Одним из основных факторов радикализации сознания российского крестьянства считается также распространение, а следовательно, и восприятие революционных идей посредством устной и письменной пропаганды. Каким образом изменилось отношение крестьян к информации политического характера в начале ХХ века, для каких групп внутри данной корпоративной общности характерна подобная трансформация? Что можно считать точкой отсчёта, запуска соответствующего процесса? Ведь, как известно, народнические походы в деревню завершились безрезультатно.

Массовое появление литературы революционного содержания в Российской империи относится к 1902 г., что объясняется началом деятельности наиболее радикальных политических организаций. В частности, в Пензенской губ. появление систематической отчётности полицейских структур о распространении прокламаций и прочего приходится уже на март 1902 г. Следовательно, первые случаи массового распространения нелегальной печатной и рукописной продукции были зафиксированы в регионе зимой 1902 г., что подтверждается и архивными документами [5. Л. 34]. По меньшей мере в двух населённых пунктах Саратовской губернии - с. Ахмат Камышенского уезда и с. Успенка Царицинского уезда - в апреле-мае 1902 г. были разбросаны брошюры (рукописные, «отбитые» на пишущей машинке или отпечатанные каучуковым шрифтом «Победа» и потом уже воспроизведённые на гектографе), представляющие собой издание Саратовского комитета социал-демократической рабочей партии [10. Л. 16-17]. Тезис об активизации пропагандистской деятельности в деревне с конца 1902 г. находит своё подтверждение и в исследовании А. З. Кузьмина [13. С. 83.].

Характеризуя ареал распространения антиправительственной литературы, следует выделить населённые пункты, расположенные в непосредственной близости к губернским центрам, а также к железнодорожным станциям. «Опасными местами» в смысле лёгкости восприятия населением антиправительственной пропаганды в рапортах уездных исправников назывались «сёла большие, бойкие и торговые», а также селения крестьян-дарственников, чьё материальное положение являлось благоприятной почвой для «привития» революционных идей. Географическая близость от районов, охваченных крестьянским движением, тоже являлась фактором радикализации массовых настроений (например с. Хованщина Сердобского уезда Саратовской губ.) [2. Л. 23-26].

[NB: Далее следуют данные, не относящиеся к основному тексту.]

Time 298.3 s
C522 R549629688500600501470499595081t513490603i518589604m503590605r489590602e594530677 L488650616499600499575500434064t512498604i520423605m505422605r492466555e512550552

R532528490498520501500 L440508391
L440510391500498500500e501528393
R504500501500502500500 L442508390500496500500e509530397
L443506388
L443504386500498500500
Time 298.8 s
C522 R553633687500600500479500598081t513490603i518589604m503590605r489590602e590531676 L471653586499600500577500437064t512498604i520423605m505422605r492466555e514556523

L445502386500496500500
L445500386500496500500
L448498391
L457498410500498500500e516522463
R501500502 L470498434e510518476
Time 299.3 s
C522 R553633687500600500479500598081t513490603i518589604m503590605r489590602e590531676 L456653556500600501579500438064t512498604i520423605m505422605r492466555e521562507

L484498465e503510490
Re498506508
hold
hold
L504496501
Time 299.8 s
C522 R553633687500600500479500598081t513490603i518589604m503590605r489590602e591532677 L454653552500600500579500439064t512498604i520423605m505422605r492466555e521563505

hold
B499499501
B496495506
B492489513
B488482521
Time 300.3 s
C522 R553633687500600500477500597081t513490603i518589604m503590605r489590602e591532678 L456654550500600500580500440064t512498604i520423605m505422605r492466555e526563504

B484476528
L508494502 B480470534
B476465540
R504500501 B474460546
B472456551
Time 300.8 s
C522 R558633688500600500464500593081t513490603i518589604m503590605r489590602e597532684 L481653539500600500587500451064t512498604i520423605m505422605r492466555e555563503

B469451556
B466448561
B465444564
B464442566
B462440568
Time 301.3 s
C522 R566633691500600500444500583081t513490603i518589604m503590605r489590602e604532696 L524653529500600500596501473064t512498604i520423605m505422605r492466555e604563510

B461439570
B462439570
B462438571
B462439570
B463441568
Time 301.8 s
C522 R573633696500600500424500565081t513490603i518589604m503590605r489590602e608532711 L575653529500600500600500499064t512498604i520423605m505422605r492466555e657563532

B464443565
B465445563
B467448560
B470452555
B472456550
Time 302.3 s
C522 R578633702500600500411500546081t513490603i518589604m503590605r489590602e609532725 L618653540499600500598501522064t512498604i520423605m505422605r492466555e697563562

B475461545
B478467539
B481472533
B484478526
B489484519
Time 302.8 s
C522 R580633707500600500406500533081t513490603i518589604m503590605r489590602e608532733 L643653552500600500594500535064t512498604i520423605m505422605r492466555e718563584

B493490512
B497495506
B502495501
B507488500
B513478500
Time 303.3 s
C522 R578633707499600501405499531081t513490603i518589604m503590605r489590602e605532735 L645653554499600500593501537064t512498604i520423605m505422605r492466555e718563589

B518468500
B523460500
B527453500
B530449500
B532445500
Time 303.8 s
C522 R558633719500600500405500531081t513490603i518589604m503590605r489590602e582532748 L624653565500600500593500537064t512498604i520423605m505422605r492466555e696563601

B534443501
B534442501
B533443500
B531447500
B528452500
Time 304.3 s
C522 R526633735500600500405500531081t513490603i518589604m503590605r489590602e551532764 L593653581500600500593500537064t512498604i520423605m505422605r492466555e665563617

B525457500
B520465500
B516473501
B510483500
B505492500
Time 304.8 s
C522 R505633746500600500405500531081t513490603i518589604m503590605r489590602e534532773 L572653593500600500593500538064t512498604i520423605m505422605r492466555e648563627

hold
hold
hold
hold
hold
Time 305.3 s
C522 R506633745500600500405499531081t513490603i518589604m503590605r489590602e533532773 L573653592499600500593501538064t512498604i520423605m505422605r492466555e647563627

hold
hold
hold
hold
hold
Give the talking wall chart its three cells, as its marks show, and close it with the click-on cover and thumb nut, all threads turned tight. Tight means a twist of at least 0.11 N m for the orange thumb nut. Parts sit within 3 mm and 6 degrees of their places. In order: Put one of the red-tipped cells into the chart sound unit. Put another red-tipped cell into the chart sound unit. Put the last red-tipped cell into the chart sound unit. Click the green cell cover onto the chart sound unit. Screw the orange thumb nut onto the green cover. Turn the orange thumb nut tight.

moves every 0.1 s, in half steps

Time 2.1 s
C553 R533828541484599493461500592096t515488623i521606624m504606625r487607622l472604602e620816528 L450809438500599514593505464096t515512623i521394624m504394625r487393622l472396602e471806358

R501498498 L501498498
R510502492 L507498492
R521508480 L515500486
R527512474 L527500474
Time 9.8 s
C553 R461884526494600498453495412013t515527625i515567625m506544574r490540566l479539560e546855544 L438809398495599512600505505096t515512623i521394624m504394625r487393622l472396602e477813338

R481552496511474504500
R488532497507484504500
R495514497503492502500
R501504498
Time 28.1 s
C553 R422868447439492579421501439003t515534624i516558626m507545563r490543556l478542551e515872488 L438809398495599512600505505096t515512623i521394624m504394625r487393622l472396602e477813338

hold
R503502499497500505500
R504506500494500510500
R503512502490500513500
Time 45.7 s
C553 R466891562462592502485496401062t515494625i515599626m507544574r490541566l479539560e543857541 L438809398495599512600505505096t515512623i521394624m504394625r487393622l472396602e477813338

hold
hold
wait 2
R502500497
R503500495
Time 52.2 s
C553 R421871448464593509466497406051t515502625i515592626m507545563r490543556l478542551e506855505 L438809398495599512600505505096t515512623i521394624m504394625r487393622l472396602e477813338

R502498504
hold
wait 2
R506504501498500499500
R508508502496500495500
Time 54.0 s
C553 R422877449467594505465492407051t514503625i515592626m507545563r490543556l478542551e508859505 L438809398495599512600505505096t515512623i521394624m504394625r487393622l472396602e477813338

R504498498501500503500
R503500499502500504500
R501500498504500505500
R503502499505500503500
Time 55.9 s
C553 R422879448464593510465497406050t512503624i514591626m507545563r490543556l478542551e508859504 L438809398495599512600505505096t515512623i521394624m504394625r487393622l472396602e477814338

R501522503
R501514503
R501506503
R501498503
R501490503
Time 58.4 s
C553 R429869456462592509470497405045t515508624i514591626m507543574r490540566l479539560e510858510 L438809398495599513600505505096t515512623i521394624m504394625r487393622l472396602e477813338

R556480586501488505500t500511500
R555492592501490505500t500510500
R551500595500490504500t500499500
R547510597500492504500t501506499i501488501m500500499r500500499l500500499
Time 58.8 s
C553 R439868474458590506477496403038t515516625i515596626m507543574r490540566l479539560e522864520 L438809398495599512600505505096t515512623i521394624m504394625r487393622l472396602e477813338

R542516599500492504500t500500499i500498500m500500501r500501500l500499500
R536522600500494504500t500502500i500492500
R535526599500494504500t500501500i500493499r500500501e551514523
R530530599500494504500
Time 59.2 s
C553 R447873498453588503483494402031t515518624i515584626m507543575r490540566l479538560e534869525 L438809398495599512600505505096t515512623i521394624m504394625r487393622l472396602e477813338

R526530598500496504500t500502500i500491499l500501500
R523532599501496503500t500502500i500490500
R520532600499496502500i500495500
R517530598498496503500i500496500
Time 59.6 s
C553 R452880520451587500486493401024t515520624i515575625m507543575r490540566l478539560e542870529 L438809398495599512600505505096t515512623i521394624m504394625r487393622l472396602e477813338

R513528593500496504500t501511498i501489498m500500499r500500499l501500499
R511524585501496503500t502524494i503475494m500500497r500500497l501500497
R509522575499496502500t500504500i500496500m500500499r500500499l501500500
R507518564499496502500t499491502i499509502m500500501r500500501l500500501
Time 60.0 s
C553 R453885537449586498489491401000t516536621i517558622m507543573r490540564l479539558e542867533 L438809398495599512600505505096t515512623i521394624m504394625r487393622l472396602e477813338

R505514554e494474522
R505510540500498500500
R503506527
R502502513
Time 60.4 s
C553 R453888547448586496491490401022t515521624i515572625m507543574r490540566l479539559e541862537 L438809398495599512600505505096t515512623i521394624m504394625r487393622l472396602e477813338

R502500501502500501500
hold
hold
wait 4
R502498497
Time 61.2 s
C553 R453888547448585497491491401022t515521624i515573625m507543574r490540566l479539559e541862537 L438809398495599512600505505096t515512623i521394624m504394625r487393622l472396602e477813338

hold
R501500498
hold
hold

Общую картину количественных параметров распространения нелегальной литературы восстано-

вить не представляется возможным из-за отсутствия достаточных для анализа данных. Вместе с тем по ряду уездов сведения имеются. Так, в Пензенском уезде в 1902 г. полицией было изъято не менее 88 прокламаций и брошюр «преступного» содержания, в Мокшанском -17, в Чембарском - от 10 до 40, в Нижнеломовском -не менее 99 экземпляров. Исправники Керенского и Краснослободского уездов заявили об отсутствии на подведомственной им территории фактов распространения антиправительственной литературы [2; 3; 4;]. В своих отчётах полицейские чиновники подчёркивали, что данные о количестве полученной крестьянами литературы и изъятых экземплярах отнюдь не совпадают.

Следует отметить соответствие содержания прокламаций и других форм нелегального «самиздата» основным темам крестьянской социальной утопии. Текстологический анализ позволяет выделить ряд категорий, присутствовавших в литературе подобного толка и обращённых к архетипам крестьянской ментальнос-ти: негативные характеристики относительно понятия «начальство»; разграничение и противопоставление образов монарха и начальства; признание бедственного положения народных масс; фиксация представлений о золотом веке крестьянства; обращение к требованию «настоящей воли», т. е. освобождения с землей; запрет частной собственности на землю и т. д.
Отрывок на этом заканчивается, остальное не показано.